–El
ojo del amo –le dijo su padre, señalándose un ojo, un ojo
viejo entre los párpados ajados, sin pestañas, redondo como
el ojo de un pájaro–, el ojo del amo engorda el caballo.
–Sí
–dijo el hijo y siguió sentado en el borde de la mesa
tosca, a la sombra de la gran higuera.
–Entonces
–dijo el padre, siempre con el dedo debajo del ojo–, ve a
los trigales y vigila la siega.
El
hijo tenía las manos hundidas en los bolsillos, un soplo de
viento le agitaba la espalda de la camisa de mangas cortas.
–Voy
–decía, y no se movía.
Las
gallinas picoteaban los restos de un higo aplastado en el
suelo.
Viendo
a su hijo abandonado a la indolencia como una caña al viento,
el viejo sentía que su furia iba multiplicándose: sacaba a
rastras unos sacos del depósito, mezclaba abonos, asestaba órdenes
e imprecaciones a los hombres agachados, amenazaba al perro
encadenado que gañía bajo una nube de moscas.
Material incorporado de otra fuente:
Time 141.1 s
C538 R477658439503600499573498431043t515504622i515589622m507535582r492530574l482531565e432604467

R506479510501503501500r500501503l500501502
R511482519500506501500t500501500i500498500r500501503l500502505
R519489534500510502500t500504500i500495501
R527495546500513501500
El hijo del
patrón no se movía ni sacaba las manos de los bolsillos,
seguía con la mirada clavada en el suelo y los labios como
silbando, como desaprobando semejante despilfarro de fuerzas.
–El
ojo del amo –dijo el viejo.
–Voy
–respondió el hijo y se alejó sin prisa.
Caminaba
por el sendero de la viña, las manos en los bolsillos, sin
levantar demasiado los tacones. El padre se quedó mirándolo
un momento, plantado debajo de la higuera con las piernas
separadas, las grandes manos anudadas a la espalda: varias
veces estuvo a punto de gritarle algo, pero se quedó callado
y se puso a mezclar de nuevo puñados de abono.
Una
vez más el hijo iba viendo los colores del valle, escuchando
el zumbido de los abejorros en los árboles frutales. Cada vez
que regresaba a sus pagos, después de languidecer seis meses
en ciudades lejanas, redescubría el aire y el alto silencio
de su tierra como en un recuerdo de infancia olvidado y al
mismo tiempo con remordimiento. Cada vez que venía a su
tierra se quedaba como en espera de un milagro: volveré y
esta vez todo tendrá un sentido, el verde que se va atenuando
en franjas por el valle de mis tierras, los gestos siempre
iguales de los hombres que trabajan, el crecimiento de cada
planta, de cada rama; la pasión de esta tierra se adueñará
de mí, como se adueñó de mi padre, hasta no poder
despegarme de aquí.
En
algunos bancales el trigo crecía a duras penas en la
pendiente pedregosa, rectángulo amarillo en medio del gris de
las tierras yermas, y dos cipreses negros, uno arriba y otro
abajo, que parecían montar guardia. En el trigal estaban los
hombres y las hoces moviéndose; el amarillo iba
desapareciendo poco a poco como borrado y abajo reaparecía el
gris. El hijo del patrón, con una brizna de hierba entre los
dientes, subía por atajos la pendiente desnuda: desde los
trigales los hombres ya lo habían visto subir y comentaban su
llegada. Sabía lo que los hombres pensaban de él: el viejo
será loco pero su hijo es tonto.
–Buenas
–le dijo U Pé al verlo llegar.
–Buenas
–dijo el hijo del patrón.
–Buenas
–dijeron los otros.
Y
el hijo del patrón respondió:
–Buenas.
Bien:
todo lo que tenían que decirse estaba dicho. El hijo del patrón
se sentó en el borde de un bancal, las manos en los
bolsillos.
–Buenas
–dijo una voz desde el bancal de más arriba: era
Franceschina que estaba espigando. Él dijo una vez más:
–Buenas.
Los
hombres segaban en silencio. U Pé era un viejo de piel
amarilla que le caía arrugada sobre los huesos. U Qué era de
edad mediana, velludo y achaparrado; Nanín era joven, un
pelirrojo desgarbado: el sudor le pegaba la camiseta y una
parte de la espalda desnuda aparecía y desaparecía con cada
movimiento de la hoz. La vieja Girumina espigaba, acuclillada
en el suelo como una gran gallina negra. Franceschina estaba
en el bancal más alto y cantaba una canción de la radio.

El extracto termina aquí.